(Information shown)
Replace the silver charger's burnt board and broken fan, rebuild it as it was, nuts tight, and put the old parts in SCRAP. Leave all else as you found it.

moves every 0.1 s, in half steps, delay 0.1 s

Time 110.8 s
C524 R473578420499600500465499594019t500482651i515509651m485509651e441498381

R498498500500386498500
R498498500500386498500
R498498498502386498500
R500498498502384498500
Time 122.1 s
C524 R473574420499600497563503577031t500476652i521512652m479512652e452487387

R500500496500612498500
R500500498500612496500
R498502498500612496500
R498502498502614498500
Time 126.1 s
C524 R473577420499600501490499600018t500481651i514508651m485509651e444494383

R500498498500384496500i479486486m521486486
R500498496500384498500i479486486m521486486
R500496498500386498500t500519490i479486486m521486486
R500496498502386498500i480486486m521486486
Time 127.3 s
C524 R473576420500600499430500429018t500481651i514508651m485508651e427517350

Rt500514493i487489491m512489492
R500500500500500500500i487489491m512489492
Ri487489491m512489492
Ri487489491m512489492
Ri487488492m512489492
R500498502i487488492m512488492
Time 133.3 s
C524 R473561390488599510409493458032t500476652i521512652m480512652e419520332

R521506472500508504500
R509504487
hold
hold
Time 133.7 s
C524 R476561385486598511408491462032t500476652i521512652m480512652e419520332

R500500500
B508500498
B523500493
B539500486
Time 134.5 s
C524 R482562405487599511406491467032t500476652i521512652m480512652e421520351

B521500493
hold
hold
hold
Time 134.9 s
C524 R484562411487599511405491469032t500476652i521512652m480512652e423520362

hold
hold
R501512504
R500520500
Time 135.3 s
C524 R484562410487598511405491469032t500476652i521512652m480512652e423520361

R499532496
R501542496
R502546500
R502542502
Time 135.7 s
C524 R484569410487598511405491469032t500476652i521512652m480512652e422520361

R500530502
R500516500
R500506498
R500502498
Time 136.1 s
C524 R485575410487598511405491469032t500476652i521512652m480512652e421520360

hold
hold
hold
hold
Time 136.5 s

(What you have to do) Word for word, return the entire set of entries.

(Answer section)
Replace the silver charger's burnt board and broken fan, rebuild it as it was, nuts tight, and put the old parts in SCRAP. Leave all else as you found it.

moves every 0.1 s, in half steps, delay 0.1 s

Time 110.8 s
C524 R473578420499600500465499594019t500482651i515509651m485509651e441498381

R498498500500386498500
R498498500500386498500
R498498498502386498500
R500498498502384498500
Time 122.1 s
C524 R473574420499600497563503577031t500476652i521512652m479512652e452487387

R500500496500612498500
R500500498500612496500
R498502498500612496500
R498502498502614498500
Time 126.1 s
C524 R473577420499600501490499600018t500481651i514508651m485509651e444494383

R500498498500384496500i479486486m521486486
R500498496500384498500i479486486m521486486
R500496498500386498500t500519490i479486486m521486486
R500496498502386498500i480486486m521486486
Time 127.3 s
C524 R473576420500600499430500429018t500481651i514508651m485508651e427517350

Rt500514493i487489491m512489492
R500500500500500500500i487489491m512489492
Ri487489491m512489492
Ri487489491m512489492
Ri487488492m512489492
R500498502i487488492m512488492
Time 133.3 s
C524 R473561390488599510409493458032t500476652i521512652m480512652e419520332

R521506472500508504500
R509504487
hold
hold
Time 133.7 s
C524 R476561385486598511408491462032t500476652i521512652m480512652e419520332

R500500500
B508500498
B523500493
B539500486
Time 134.5 s
C524 R482562405487599511406491467032t500476652i521512652m480512652e421520351

B521500493
hold
hold
hold
Time 134.9 s
C524 R484562411487599511405491469032t500476652i521512652m480512652e423520362

hold
hold
R501512504
R500520500
Time 135.3 s
C524 R484562410487598511405491469032t500476652i521512652m480512652e423520361

R499532496
R501542496
R502546500
R502542502
Time 135.7 s
C524 R484569410487598511405491469032t500476652i521512652m480512652e422520361

R500530502
R500516500
R500506498
R500502498
Time 136.1 s
C524 R485575410487598511405491469032t500476652i521512652m480512652e421520360

hold
hold
hold
hold
Time 136.5 s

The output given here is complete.